The modern Morrisons packet
The Morrisons name grew into a much wider British supermarket presence, especially after the acquisition of Safeway in 2004, which took the chain well beyond its traditional northern base into more of southern England, Wales, and Scotland. Later ownership changes, including acquisition by Clayton, Dubilier and Rice in 2021, belong more to the business pages than to your kitchen cupboard. Still, they help explain why a tin like this is part of a broad own-label range rather than a small regional line. The modern packet says Morrisons, but behind that name is a long supermarket history that runs from eggs and butter in Bradford to the sort of everyday own-brand food British shoppers recognise instantly. Not glamorous, no. Useful, yes. And frankly, useful wins a lot of weeknights.

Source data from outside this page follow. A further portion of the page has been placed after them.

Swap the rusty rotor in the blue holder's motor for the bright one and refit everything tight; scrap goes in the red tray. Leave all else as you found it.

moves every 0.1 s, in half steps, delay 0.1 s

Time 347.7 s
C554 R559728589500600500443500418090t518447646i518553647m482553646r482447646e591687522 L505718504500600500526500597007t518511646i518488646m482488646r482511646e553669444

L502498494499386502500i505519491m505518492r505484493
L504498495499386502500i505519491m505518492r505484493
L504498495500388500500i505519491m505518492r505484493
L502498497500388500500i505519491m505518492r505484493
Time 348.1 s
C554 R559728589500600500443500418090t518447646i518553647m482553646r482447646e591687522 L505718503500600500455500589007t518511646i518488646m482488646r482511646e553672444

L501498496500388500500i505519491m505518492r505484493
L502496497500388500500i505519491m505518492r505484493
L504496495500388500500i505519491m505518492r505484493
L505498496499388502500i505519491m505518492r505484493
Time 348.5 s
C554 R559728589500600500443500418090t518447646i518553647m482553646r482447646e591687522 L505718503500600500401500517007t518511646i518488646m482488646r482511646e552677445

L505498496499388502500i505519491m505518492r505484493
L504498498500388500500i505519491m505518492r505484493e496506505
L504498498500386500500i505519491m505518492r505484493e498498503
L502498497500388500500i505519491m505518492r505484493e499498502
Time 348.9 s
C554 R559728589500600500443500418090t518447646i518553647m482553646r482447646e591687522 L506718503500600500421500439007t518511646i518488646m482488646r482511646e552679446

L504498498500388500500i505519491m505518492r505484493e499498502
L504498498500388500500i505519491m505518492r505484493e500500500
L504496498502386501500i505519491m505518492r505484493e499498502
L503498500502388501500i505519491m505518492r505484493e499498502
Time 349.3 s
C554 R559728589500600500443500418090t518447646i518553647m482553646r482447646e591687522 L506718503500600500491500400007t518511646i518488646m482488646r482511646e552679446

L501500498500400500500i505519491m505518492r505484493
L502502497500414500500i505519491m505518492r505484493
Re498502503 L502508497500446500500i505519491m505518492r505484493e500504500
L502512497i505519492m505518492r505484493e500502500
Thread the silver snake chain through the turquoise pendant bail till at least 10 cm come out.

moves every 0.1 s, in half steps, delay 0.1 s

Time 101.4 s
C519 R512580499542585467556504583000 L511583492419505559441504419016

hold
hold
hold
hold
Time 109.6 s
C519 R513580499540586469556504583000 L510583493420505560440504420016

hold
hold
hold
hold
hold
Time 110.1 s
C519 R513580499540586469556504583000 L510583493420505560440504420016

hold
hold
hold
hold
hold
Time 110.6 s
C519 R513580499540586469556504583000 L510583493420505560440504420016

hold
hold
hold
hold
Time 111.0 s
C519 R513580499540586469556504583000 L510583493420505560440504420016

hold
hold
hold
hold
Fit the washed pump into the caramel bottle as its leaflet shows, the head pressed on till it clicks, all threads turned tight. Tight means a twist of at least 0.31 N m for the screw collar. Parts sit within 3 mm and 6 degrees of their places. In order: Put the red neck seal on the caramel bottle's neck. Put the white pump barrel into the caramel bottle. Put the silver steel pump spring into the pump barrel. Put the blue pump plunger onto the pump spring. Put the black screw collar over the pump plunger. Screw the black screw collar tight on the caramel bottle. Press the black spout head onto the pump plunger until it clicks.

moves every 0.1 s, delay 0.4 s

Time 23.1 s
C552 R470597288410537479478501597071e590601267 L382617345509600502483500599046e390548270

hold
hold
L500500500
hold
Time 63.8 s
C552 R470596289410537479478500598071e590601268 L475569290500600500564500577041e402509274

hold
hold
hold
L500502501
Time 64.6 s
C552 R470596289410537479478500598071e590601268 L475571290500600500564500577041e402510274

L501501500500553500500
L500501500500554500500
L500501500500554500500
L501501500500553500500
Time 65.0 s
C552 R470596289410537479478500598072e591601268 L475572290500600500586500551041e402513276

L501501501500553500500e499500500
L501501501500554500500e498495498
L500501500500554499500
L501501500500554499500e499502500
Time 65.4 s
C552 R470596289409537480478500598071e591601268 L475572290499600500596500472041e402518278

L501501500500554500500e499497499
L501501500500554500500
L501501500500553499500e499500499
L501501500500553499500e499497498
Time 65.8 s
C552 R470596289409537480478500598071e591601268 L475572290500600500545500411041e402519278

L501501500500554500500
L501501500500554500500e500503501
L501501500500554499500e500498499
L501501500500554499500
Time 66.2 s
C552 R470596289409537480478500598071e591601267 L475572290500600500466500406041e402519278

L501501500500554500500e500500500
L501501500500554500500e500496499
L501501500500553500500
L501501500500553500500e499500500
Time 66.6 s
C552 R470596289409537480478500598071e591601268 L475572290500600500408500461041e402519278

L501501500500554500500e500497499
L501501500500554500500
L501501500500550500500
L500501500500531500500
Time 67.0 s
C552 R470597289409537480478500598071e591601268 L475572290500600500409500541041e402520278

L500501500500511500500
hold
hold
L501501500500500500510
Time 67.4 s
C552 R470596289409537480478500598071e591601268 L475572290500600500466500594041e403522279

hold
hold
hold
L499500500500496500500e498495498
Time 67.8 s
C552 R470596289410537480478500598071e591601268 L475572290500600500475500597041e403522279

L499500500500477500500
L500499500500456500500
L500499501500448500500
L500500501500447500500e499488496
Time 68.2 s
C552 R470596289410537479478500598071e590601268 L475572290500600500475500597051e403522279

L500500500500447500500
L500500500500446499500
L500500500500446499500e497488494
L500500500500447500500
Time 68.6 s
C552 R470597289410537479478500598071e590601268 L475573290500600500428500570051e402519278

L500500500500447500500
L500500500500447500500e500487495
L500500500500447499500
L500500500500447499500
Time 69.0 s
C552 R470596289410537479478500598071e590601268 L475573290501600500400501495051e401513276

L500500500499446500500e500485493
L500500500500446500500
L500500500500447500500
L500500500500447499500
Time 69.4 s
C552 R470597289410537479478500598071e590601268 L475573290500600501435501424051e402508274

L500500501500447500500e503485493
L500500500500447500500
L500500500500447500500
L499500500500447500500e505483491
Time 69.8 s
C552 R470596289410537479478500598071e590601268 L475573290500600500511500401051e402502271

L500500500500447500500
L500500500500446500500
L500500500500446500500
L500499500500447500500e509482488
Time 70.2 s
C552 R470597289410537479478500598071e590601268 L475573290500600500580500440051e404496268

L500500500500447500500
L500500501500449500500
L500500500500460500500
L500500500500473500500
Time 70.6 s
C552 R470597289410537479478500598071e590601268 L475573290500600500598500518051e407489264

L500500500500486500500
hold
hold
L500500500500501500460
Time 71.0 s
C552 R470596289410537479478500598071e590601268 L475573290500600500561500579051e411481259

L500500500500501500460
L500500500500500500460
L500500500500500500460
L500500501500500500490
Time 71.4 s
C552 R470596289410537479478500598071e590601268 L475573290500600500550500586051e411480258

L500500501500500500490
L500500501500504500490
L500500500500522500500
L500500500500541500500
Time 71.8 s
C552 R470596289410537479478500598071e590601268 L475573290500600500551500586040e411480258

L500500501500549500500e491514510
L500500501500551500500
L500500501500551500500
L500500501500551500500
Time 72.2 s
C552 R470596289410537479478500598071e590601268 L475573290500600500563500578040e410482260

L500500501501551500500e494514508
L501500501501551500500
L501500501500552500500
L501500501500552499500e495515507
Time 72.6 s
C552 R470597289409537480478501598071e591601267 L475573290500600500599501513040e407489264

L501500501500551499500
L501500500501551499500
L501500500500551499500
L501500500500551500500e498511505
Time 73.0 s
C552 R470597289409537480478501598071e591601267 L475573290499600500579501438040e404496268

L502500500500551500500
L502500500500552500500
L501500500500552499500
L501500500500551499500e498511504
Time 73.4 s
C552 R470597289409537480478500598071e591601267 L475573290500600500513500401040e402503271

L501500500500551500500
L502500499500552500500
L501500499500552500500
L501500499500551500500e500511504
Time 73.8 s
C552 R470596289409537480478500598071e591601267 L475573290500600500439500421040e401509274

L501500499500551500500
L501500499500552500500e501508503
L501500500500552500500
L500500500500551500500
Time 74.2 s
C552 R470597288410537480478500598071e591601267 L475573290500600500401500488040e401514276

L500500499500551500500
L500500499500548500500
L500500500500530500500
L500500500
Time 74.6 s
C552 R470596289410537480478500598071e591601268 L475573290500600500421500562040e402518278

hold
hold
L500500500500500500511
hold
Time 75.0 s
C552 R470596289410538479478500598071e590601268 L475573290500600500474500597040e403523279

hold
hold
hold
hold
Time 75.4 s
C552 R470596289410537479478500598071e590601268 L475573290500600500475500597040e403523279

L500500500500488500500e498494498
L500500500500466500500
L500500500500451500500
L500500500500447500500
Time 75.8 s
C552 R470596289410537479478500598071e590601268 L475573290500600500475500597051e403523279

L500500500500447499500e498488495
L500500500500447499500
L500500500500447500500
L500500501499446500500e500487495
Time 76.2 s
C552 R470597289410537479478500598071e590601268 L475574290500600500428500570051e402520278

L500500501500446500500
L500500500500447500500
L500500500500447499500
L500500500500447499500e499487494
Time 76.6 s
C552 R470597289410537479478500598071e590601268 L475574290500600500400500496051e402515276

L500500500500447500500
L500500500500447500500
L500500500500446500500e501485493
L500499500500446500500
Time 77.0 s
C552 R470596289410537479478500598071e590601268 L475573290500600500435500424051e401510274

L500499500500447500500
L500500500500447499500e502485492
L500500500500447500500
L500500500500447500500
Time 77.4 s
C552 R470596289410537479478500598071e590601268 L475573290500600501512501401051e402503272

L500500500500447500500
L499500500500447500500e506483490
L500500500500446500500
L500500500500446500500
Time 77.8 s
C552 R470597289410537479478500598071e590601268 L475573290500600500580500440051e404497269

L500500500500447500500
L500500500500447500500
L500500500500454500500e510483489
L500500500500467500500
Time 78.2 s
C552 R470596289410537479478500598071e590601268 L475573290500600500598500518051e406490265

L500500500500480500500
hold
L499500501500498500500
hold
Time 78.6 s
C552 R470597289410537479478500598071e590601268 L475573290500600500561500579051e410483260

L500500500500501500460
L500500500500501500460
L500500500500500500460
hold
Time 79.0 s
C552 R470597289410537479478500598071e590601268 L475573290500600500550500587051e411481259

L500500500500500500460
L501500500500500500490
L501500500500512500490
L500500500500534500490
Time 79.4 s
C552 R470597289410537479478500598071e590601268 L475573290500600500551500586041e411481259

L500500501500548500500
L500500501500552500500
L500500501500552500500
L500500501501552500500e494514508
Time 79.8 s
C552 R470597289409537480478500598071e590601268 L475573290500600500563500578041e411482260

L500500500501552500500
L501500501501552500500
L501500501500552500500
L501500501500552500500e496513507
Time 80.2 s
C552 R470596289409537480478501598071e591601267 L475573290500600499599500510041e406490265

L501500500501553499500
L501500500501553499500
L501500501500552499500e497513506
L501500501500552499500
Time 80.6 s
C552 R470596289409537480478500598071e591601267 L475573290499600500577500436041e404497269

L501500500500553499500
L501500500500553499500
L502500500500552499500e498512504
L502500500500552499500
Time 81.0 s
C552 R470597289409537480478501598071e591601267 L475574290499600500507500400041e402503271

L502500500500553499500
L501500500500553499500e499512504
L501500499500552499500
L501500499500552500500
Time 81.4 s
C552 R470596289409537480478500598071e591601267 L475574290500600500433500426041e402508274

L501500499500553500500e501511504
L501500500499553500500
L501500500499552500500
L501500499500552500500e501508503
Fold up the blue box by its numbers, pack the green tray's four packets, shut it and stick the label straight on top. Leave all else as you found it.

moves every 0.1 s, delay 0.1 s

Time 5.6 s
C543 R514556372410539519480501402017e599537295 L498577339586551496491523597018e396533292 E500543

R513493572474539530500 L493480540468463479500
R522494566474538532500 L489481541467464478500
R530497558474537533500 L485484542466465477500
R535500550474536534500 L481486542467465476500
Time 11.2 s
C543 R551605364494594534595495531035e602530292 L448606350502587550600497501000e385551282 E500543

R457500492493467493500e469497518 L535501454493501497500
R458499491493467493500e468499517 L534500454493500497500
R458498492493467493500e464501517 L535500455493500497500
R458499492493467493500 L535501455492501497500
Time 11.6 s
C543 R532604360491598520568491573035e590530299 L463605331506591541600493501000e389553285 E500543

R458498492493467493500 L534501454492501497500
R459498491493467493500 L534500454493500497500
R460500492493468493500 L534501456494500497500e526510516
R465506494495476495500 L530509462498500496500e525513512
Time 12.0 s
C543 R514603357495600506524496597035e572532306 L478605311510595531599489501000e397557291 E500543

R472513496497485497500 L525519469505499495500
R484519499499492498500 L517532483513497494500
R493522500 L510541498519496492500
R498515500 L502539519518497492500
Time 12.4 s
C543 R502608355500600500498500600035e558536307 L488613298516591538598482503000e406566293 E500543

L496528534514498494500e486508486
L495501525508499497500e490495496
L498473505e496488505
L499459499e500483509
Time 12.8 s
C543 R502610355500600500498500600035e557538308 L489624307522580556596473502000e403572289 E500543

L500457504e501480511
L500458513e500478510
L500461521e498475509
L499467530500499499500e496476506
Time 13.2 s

A cupboard staple with a long memory
For British expats in Canada, a tin of chopped tomatoes may not seem like the most emotional item in the basket until it is missing. It is the background ingredient of student dinners, family pasta sauces, midweek chilli, Sunday batch cooking, and the slightly chaotic meal made when someone has found half an onion and a tin opener. Morrisons Chopped Tomatoes - 400g carries that everyday British supermarket familiarity, which is often the point. Not every taste of home is a biscuit from a Christmas tin. Sometimes it is the sensible red tin that helps turn the contents of the fridge into dinner. The Great British Shop keeps that sort of quiet recognition within reach, which is just as well, because nobody wants to explain homesickness over chopped tomatoes, even when it is completely understandable.